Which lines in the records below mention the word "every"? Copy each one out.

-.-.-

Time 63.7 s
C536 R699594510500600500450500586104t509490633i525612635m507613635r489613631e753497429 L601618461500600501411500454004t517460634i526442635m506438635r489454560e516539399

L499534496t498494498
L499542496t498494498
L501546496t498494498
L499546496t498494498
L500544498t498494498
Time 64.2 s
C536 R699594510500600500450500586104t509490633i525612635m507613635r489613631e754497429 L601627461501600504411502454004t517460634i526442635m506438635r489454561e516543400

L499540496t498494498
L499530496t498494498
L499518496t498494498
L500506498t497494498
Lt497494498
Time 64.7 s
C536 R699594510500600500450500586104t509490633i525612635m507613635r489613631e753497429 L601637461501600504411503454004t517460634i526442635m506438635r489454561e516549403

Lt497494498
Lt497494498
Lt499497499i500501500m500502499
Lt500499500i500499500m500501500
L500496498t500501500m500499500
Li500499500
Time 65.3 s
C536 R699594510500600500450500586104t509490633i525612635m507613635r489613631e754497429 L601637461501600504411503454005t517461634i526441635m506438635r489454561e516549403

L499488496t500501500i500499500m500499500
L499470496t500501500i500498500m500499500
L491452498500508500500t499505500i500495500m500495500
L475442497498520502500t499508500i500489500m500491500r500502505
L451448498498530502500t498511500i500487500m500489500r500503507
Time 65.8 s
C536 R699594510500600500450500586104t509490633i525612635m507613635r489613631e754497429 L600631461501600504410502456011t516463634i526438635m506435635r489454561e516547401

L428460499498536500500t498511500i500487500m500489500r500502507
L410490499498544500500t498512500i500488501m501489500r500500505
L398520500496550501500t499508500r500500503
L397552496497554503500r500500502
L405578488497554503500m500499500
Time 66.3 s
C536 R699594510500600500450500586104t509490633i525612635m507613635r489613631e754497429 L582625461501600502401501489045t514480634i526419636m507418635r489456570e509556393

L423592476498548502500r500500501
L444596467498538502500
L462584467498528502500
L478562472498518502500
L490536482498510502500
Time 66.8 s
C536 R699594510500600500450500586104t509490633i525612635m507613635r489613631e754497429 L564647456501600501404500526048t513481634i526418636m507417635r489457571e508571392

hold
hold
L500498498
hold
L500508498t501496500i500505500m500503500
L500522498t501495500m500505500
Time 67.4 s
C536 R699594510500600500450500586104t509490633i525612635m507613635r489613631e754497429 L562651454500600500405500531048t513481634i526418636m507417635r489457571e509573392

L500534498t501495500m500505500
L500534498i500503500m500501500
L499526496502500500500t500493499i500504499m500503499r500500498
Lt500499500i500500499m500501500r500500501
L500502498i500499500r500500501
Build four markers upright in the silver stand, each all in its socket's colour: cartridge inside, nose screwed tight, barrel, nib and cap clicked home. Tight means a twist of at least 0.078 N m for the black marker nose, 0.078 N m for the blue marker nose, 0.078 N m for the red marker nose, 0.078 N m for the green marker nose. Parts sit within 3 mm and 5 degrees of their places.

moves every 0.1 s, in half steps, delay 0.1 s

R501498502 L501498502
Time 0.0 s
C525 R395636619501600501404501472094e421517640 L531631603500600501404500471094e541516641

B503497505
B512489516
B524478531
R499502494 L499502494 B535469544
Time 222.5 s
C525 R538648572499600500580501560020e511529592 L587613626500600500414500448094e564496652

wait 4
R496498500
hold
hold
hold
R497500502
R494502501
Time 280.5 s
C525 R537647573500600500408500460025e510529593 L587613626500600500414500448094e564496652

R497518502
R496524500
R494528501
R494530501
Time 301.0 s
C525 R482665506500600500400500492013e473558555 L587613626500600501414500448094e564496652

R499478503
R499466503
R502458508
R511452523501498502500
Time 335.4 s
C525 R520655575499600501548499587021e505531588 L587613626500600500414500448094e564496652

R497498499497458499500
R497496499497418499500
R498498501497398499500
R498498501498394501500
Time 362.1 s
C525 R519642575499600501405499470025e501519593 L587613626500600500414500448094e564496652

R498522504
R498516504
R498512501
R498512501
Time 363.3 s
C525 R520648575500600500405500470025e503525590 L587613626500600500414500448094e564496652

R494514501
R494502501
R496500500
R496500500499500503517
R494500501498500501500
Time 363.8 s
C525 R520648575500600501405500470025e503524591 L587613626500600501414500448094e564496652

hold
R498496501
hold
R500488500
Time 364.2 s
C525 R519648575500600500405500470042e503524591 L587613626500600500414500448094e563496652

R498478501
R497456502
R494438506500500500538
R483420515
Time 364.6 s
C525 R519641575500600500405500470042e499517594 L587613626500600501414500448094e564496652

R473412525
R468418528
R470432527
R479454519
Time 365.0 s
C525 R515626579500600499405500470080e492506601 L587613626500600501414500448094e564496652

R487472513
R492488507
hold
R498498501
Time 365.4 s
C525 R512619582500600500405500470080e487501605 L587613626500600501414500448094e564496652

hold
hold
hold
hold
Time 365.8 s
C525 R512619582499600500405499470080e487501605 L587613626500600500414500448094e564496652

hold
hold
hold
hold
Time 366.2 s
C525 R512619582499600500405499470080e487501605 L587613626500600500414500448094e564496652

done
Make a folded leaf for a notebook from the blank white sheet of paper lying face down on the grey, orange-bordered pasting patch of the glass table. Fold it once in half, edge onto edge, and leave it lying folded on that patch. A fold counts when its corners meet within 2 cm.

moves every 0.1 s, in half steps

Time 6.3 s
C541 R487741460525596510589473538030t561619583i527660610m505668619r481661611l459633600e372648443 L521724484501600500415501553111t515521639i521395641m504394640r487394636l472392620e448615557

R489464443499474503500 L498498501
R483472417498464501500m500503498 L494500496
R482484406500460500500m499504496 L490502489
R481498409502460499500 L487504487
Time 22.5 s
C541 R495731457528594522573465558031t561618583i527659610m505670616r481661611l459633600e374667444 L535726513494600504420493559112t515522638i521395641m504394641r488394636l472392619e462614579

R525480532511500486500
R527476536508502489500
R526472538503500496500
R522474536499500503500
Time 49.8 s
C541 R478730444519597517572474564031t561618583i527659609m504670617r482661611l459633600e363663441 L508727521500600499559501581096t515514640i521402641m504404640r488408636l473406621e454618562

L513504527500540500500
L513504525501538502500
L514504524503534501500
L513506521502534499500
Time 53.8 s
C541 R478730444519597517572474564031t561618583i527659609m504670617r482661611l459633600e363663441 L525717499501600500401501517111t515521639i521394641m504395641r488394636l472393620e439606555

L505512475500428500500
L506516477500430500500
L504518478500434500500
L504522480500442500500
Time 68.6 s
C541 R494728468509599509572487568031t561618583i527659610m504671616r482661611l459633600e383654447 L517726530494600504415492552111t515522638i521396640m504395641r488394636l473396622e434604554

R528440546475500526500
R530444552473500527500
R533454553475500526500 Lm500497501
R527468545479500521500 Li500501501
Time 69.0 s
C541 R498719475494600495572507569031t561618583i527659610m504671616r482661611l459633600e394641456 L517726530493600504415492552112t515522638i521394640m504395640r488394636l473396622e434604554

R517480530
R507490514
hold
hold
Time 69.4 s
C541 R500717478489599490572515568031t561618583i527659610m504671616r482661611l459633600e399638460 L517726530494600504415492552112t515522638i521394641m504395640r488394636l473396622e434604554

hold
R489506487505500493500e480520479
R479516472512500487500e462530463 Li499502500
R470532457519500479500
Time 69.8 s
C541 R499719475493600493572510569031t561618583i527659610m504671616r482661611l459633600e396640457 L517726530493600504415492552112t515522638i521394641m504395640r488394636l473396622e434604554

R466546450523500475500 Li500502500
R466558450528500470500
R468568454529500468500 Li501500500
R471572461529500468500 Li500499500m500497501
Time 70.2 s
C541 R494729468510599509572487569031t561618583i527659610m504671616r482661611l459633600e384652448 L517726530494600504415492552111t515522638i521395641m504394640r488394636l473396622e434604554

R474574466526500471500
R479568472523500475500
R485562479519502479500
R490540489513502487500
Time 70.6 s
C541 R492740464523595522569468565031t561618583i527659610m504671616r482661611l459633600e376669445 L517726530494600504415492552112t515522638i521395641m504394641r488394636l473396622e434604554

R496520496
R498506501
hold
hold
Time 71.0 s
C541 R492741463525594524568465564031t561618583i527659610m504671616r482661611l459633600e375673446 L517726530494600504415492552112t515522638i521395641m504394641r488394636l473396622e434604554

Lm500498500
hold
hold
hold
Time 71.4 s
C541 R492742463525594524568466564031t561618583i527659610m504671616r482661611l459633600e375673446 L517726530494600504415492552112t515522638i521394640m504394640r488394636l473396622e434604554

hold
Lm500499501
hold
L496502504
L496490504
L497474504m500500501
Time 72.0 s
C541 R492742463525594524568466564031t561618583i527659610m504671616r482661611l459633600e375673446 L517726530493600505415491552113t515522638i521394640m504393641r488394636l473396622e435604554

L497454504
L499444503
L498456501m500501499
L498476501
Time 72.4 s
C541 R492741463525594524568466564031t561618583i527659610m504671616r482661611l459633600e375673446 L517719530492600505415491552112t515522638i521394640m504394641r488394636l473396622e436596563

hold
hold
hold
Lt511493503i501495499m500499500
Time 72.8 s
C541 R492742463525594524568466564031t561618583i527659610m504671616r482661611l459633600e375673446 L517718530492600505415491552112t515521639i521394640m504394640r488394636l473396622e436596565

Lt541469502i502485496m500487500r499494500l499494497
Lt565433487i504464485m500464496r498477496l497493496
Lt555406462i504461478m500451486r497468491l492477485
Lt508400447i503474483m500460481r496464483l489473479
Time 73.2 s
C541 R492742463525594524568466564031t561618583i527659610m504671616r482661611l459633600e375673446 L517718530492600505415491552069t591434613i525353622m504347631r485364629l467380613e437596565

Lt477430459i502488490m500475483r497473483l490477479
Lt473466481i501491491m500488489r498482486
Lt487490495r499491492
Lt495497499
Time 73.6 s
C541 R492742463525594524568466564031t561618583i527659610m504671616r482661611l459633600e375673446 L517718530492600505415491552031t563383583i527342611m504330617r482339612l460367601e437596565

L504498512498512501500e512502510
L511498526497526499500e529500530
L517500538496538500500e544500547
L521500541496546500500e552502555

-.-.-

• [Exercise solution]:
moves every 0.1 s, in half steps, delay 0.1 s
moves every 0.1 s, in half steps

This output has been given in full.